The organization granted more than 15,000 wishes last year and its goal is to grant 17,000 wishes annually by 2020. Its target population is about 27,000 wishes that would qualify, if they could all be funded, and if Make-A-Wish had the resources to provide them all, Mehlhorn said. “The goal is to continue to grow revenue and get to the mission statement and fund every wish. The first step is to get to 17,000 wishes. To do that, we will have to continue to grow,” he said.

Granting more wishes means raising more money but also spending more money. The cost associated with coordinating a wish varies depending on the type but as of 2016, the average cost was $10,130.

Mehlhorn estimated that the organization has grown nationally by about 20 percent during the past eight years. Volunteers do much of the work related to wish granting but the back-office duties and outreach are the responsibility of employees. Make-A-Wish has about 1,100 employees across the United States, including about 180 staff in Phoenix.

Program expenses jumped from $156 million in 2011 to $254 million in 2016, in addition to administration expenses steadily increasing from $21 million to $31 million. Five years ago, fundraising expenses were about $34 million, compared with $60 million in 2016.
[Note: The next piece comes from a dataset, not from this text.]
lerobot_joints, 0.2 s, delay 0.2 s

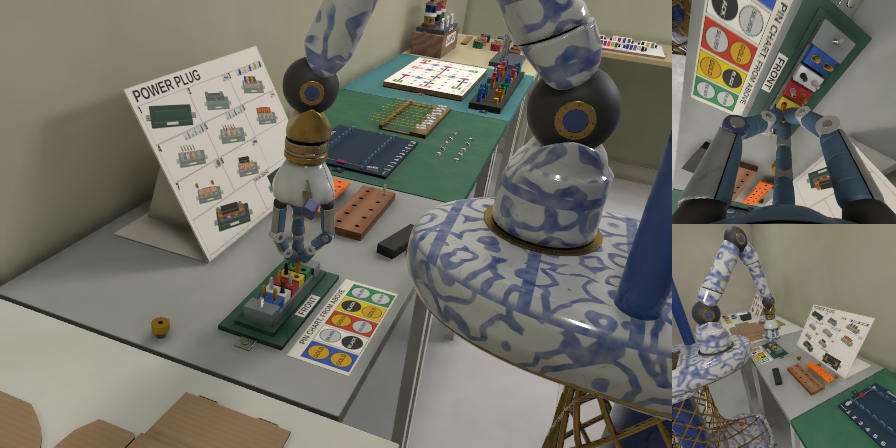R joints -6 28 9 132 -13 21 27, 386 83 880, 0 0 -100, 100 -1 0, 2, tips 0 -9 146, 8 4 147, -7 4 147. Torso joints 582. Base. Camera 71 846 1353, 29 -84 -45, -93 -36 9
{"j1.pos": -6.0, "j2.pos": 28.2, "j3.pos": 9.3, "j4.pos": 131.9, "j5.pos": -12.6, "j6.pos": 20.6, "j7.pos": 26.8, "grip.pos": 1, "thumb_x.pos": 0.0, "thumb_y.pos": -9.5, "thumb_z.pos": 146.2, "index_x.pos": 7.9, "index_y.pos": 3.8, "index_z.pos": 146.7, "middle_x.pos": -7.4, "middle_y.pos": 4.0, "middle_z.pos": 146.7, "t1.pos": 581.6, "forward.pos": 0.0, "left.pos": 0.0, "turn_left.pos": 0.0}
Not everything has worked for Make-A-Wish. The organization tried its hand at Direct Response Television (DRTV) several years ago but Mehlhorn said it wasn’t for them. Successful charity DRTV campaigns tend to be, well, downers. “It didn’t work for us. You have to present yourself in a certain way,” he said. “It didn’t fit our messaging.”

Some of its 62 chapters are successful putting on a number of event fundraisers throughout the year while others have not, to the point that they’ve scaled back the number of events. Mehlhorn estimated that chapters put on more than 600 events annually, with about 10 per chapter being pretty typical.

Affiliates with many events tend to have a lot of territory, according to Mehlhorn. “We found that if you have a very defined territory where most of the population is concentrated and you’re doing more events, you’re really cannibalizing other events,” he said. As an example, Iowa has a lot of small towns across the state but not a huge population center. “They do a lot more events than other chapters but it works for the type of state they live in,” he said. “We always tell chapters to follow best practices but maintain their own personality.”